Über die Jugend von heute

East End boys und West End girls

Die Shell-Jugendstudie präsentiert euphorische Teenager. Voraussetzung für dieses Glück ist Geld.

»Verschwende deine Jugend« und »No future«, das war einmal. Die Jugend von heute ist leistungsorientiert und mit einem unerschütterlichen Optimismus gesegnet. Als am Dienstag voriger Woche im Haus der Bundespressekonferenz die Shell-Jugendstudie präsentiert wurde, war die Freude über den Nachwuchs groß. Abends zeigten ARD und ZDF Teenager, die den Liebreiz und Charme der fünfziger Jahre verströmten. Wichtig sind den Jugendlichen Werte wie »Fleiß, Disziplin und Pünktlichkeit«, und für ihre Zukunft wünschen sie sich »ein Eigenheim, einen Hund und die Liebe fürs Leben«.
Wohnt man im Berliner Bezirk Neukölln, sorgen die Ergebnisse dieser Studie für leichte Irritation, weil man auf der Straße oder in der U-Bahn nur selten junge Menschen sieht, bei denen man sich vorstellen könnte, dass sie gerade damit beschäftigt sind, einen Bausparvertrag abzuschließen. Dafür hat man das im Blick, was Peter Hahne in der Bild am Sonntag als »Wermutstropfen« bezeichnete, sich seriöser gebende Zeitungen sprachen von einem »unschönen Nebeneffekt«: Jugendliche aus wohlhabenden Familien fühlen sich gut, die anderen fühlen sich schlecht.
Angesichts der steigenden Zahlen von prekär Beschäftigten dürfte dieser »kleine bittere Beigeschmack« in den kommenden Jahren zunehmen, aber anscheinend wollten sich die Kommentatoren bei ihrem Lobgesang auf die Jugend von heute nicht die Stimmung verderben lassen. Schließlich ist es doch großartig, dass die finanziell gut gestellten Teenager, völlig unbeeindruckt von der Wirtschaftskrise, heutzutage optimistischer sind als sämtliche Generationen von Jugendlichen vor ihnen. Wenn man sich dann anschaut, worauf sich die Zuversicht der Jugend konzen­triert, kann man sich allerdings auch Sorgen um den Nachwuchs aus wohlhabenden Verhältnissen machen. Gut, ein Hund ist eine Anschaffung, die noch nicht ans Utopische grenzt, aber konstant hohe Scheidungsraten und die zunehmend flexiblen Arbeitsverhältnisse sprechen eher gegen das traute Familienglück im Eigenheim.
Die Studie »Generation Biedermeier«, die das Marktforschungsinstitut Rheingold kürzlich zur Jugendkultur veröffentlichte, zeigt, dass die optimistischen Zukunftsträume der Jugend leider nicht nur auf Naivität beruhen, sondern Züge einer Zwangsneurose tragen.

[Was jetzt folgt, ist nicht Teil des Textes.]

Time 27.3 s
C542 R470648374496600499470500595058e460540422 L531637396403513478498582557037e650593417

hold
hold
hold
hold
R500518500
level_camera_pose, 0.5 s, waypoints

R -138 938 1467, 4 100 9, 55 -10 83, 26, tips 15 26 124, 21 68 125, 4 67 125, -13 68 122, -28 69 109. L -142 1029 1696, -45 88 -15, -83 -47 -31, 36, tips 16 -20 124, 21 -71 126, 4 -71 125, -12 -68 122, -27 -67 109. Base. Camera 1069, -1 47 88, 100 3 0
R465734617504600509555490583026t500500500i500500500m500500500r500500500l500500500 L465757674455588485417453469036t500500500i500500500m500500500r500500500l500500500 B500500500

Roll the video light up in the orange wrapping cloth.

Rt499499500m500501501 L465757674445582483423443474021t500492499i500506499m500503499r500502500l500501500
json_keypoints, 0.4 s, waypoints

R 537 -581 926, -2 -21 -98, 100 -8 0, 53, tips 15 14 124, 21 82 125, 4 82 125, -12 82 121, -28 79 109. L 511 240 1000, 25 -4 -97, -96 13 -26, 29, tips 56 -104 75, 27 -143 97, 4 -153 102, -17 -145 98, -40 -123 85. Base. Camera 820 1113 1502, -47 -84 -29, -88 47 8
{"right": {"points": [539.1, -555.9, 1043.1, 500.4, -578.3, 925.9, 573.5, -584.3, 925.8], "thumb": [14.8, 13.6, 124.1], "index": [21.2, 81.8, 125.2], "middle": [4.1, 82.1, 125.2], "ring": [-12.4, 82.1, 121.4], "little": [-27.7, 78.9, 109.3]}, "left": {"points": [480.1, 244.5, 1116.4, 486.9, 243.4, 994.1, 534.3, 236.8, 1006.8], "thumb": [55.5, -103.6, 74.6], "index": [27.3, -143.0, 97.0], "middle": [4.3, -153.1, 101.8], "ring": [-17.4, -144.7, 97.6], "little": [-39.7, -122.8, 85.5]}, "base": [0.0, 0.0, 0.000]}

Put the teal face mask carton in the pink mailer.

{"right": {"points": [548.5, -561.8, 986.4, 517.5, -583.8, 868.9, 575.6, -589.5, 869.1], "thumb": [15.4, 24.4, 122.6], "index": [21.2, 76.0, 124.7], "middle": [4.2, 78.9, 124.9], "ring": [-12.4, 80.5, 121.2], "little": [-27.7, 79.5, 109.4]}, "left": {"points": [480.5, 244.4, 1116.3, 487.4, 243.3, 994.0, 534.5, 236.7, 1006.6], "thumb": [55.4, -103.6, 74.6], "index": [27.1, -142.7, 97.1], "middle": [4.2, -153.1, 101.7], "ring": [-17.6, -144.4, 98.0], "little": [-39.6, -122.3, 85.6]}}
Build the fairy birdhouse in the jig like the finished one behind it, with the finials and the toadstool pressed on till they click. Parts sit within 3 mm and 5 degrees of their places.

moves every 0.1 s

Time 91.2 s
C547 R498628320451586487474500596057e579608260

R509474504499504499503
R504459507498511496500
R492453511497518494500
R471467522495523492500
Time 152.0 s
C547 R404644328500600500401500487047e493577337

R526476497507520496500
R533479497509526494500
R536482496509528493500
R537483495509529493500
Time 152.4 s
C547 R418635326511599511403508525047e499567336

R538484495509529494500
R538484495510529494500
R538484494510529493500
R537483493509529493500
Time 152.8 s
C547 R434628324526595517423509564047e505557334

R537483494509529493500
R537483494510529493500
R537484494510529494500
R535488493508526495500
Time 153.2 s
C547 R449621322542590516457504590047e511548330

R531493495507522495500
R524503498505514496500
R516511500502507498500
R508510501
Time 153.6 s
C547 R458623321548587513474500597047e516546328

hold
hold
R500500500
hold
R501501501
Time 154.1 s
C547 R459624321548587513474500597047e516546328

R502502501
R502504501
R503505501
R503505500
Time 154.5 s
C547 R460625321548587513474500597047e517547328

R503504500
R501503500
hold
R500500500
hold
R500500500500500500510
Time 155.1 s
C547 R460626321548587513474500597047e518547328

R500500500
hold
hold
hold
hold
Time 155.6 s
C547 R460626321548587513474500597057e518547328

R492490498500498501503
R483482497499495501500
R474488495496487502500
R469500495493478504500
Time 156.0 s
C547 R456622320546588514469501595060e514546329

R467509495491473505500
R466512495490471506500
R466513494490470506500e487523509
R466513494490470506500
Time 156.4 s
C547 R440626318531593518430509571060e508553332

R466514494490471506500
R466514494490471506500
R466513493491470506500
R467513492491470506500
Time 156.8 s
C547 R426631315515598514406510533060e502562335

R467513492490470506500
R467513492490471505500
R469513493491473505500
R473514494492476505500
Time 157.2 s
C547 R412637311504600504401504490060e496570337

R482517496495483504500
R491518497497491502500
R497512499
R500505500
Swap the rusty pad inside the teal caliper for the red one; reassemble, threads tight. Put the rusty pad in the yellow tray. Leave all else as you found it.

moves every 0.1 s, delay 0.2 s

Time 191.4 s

Dass bei der wohlsituierten Jugend kein Hauch von Rebellion, sondern demonstrativ zur Schau gestellte Spießigkeit anzutreffen sei, liegt der Studie zufolge an der »Angst vorm Absturz«. Finanziell besser gestellte Teenager rüsteten sich gegen diese Angst, indem sie rastlos Zusatzqualifikationen sammelten. Keine Lücke im Lebenslauf, lautet ihre Devise. Schon während der Schulzeit absolvieren sie eine Vielzahl von Praktika und buchen private Sprachkurse. Von den sogenannten Verlierern, auf die keine so glanzvolle Karriere wartet, grenzen sie sich dabei rigoros ab. Die gängigen Beschimpfungen auf Schulhöfen lauten »Du Verlierer«, »Du Opfer«, oder einfach »Hartz IV«. Die Mehrzahl der befragten Jugendlichen gab an, dass berufliches Versagen aus mangelnder Leistungsbereitschaft resultiere und somit selbstverschuldet sei. Angesichts solcher Aussagen klingt die Prognose der Shell-Studie, dass die Jugend wieder politischer werde, fast schon bedrohlich.